Shepard and his colleagues then combined different abstraction models to improve accuracy. Using support vector machine technology, they achieved a prediction accuracy of greater than 95 percent. Based upon his research, Shepard is preparing a scholarly paper for publication in a professional journal – the sixth he’s authored or co-authored while working under advisor Alexei Fedorov, associate professor of medicine and director of Bioinformatics Lab.
“In his three years, Sam has been involved in no less than a dozen projects in my lab, in different areas of mathematics, genomics and proteomics,” said Fedorov. “With his technical expertise, Sam has co-taught the Biomedical Databases summer course for three years, has given a number of lab sessions and lectures for the Perl programming course, and has assisted in the maintenance of the department’s cluster where student data is housed.”

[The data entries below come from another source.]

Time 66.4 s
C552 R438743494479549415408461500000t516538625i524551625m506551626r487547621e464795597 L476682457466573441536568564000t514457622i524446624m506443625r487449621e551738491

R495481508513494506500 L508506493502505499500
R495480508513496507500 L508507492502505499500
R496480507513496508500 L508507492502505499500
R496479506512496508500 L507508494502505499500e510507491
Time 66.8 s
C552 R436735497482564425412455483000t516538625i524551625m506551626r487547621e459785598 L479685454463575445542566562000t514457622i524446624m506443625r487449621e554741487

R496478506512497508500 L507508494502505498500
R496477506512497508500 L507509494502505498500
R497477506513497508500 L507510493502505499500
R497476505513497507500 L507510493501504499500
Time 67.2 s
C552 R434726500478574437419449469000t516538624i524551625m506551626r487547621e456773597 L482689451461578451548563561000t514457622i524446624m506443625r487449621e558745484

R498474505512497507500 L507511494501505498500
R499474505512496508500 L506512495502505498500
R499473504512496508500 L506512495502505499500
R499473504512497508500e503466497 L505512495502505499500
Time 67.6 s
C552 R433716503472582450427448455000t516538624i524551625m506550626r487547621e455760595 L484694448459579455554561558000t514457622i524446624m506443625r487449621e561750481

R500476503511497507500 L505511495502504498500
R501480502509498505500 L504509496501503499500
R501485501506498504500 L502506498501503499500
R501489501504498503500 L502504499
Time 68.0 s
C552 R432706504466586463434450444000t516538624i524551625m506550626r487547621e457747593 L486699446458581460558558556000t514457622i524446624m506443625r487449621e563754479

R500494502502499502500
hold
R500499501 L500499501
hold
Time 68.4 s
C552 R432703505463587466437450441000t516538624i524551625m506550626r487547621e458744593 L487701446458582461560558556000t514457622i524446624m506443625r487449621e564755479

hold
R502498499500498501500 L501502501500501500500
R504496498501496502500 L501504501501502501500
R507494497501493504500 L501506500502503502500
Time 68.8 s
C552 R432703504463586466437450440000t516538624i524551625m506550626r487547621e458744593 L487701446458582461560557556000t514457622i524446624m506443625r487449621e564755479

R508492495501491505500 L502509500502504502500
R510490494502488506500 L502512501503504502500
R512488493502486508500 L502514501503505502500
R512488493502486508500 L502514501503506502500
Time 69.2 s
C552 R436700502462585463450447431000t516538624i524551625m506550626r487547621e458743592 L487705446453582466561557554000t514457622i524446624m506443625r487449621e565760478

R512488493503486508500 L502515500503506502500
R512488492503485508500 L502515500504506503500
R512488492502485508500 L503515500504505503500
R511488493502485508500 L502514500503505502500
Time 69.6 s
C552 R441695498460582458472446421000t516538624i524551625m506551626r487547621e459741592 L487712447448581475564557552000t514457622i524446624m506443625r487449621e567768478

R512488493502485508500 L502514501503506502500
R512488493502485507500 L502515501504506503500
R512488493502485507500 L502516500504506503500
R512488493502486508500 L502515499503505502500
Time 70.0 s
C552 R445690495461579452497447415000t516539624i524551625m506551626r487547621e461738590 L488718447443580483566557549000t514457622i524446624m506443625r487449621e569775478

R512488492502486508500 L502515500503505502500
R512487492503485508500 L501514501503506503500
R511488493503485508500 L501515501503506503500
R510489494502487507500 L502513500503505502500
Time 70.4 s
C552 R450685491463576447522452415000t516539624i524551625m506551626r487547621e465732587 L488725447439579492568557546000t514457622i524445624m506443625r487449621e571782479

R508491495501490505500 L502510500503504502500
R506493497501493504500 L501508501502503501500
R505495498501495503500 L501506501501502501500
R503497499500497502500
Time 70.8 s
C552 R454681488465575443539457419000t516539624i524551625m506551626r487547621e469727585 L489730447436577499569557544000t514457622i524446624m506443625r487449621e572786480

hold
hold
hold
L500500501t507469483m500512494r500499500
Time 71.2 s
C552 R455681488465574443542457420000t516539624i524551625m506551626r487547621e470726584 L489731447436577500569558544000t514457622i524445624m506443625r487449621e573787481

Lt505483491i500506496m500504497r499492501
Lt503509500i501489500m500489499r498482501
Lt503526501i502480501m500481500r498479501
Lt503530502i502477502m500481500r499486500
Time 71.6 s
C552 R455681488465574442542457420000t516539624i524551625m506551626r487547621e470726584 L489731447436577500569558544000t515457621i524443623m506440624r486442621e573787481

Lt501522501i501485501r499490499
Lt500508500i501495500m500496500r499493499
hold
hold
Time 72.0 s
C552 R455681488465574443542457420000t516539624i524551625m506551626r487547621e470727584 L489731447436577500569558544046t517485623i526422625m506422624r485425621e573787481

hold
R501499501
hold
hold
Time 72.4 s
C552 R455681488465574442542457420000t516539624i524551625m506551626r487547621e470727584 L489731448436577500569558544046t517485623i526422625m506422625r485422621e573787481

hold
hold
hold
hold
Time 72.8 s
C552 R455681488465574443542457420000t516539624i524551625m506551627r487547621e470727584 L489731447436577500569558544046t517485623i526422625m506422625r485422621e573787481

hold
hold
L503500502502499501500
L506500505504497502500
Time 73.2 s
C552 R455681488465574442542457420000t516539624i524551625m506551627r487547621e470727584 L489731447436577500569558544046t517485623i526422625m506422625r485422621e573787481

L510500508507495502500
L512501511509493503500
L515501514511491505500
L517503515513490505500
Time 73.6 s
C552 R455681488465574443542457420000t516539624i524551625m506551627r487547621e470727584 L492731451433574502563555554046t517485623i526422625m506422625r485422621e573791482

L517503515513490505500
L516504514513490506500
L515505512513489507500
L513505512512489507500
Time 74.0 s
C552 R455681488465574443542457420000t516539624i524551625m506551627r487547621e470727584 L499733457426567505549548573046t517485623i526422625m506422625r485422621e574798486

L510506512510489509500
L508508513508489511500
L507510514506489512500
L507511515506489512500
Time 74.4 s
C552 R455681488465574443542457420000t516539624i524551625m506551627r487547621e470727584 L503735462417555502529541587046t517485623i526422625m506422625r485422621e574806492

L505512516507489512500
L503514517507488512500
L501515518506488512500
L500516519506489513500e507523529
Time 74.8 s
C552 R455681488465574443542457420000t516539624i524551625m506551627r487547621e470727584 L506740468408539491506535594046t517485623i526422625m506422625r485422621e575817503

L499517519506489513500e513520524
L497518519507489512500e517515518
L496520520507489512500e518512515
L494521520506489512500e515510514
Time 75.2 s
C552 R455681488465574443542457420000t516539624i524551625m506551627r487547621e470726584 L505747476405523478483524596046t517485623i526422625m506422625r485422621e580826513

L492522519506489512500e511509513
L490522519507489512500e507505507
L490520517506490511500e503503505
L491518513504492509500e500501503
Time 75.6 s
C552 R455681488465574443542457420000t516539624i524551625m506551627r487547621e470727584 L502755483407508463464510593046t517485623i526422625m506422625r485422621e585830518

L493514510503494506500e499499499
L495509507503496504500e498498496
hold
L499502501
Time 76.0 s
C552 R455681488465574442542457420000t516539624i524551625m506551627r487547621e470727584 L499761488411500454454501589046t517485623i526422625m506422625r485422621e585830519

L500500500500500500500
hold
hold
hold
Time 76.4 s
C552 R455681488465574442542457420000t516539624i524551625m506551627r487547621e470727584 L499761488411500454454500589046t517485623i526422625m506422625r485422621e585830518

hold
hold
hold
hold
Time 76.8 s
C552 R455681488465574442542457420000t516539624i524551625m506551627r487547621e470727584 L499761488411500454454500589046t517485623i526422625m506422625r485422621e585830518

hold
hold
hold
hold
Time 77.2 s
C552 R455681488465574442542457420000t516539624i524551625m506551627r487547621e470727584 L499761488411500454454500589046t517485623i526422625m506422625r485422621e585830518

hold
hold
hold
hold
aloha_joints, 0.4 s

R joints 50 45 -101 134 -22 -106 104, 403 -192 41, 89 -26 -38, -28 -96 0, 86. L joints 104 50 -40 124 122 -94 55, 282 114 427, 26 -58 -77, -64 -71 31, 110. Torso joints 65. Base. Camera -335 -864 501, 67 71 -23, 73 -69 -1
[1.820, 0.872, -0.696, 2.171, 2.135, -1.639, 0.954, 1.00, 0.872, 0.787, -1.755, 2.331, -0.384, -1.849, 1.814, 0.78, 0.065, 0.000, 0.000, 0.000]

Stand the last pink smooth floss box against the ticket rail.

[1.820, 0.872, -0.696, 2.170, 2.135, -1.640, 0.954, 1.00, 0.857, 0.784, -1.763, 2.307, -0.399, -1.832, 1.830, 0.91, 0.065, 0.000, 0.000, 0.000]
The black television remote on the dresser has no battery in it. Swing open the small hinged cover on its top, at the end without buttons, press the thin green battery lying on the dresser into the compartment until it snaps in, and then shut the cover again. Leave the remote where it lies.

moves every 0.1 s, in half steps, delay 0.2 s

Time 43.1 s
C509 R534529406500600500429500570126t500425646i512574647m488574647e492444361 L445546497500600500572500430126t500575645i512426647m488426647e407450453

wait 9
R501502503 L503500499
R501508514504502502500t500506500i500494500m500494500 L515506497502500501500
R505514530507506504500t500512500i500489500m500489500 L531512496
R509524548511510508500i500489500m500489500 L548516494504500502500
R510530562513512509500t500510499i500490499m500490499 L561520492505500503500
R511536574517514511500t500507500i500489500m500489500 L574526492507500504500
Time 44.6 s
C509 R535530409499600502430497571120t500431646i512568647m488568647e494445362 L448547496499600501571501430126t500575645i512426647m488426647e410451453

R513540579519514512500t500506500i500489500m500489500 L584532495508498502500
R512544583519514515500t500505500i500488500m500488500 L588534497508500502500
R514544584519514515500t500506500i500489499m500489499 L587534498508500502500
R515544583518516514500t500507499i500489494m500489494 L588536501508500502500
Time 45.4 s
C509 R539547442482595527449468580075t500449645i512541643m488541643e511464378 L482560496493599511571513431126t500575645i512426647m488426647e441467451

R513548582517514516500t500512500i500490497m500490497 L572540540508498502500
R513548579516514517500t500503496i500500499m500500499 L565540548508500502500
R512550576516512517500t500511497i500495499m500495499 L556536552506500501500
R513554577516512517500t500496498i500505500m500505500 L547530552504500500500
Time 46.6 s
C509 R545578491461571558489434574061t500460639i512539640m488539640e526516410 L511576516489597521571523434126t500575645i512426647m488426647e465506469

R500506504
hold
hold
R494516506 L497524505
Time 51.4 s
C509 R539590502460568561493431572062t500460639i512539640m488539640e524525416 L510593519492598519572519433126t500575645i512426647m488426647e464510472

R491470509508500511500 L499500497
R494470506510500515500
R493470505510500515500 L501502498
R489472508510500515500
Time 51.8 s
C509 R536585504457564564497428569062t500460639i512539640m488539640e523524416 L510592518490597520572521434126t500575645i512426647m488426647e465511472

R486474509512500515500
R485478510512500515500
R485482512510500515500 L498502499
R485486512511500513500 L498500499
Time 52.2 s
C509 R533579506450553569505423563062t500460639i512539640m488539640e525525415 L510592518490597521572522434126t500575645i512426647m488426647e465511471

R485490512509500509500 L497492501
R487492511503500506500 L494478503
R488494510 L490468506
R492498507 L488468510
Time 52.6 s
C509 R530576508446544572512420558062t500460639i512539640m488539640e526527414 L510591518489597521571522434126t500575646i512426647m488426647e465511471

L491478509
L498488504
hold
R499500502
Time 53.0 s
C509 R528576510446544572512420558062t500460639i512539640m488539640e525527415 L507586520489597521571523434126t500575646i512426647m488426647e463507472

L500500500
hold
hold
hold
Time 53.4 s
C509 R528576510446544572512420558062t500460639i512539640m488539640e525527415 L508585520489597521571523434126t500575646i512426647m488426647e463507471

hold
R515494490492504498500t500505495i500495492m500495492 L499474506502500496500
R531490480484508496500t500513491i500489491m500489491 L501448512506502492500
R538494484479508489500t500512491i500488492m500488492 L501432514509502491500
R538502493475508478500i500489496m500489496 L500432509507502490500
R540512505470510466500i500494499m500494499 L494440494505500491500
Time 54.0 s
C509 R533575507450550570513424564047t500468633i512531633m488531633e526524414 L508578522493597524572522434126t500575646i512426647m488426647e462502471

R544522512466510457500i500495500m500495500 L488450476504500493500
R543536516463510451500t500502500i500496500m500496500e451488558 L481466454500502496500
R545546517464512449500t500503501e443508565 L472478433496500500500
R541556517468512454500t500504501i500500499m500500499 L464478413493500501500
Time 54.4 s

Shepard had to miss graduation exercises and asked university officials place his Doctor of Philosophy in Biomedical Sciences diploma and the program’s Outstanding Student award in the mail. He had received an Austrian Marshall Plan Foundation scholarship and departed to study in Europe several days before the commencement ceremonies.
|A quick primer on genomics:
Within each cell's nucleus, deoxyribonucleic acid, or DNA, carries the information needed to create and sustain most living organisms. Most DNA is made up of a pair of twisted strands composed of paired subunits, called nucleotides, that comprise the nucleotide bases or "letters" of the genetic alphabet: adenine (A), thymine (T), guanine (G) or cytosine (C). Just as the order of letters determines the meaning of a word, the order of the bases determines the meaning of the information encoded in that part of the DNA. Some sequences or "words", called exons, are translated into proteins that express the genetic instructions, while other sequences, known as introns serve as intervening markers between exons and contain various genomic signals.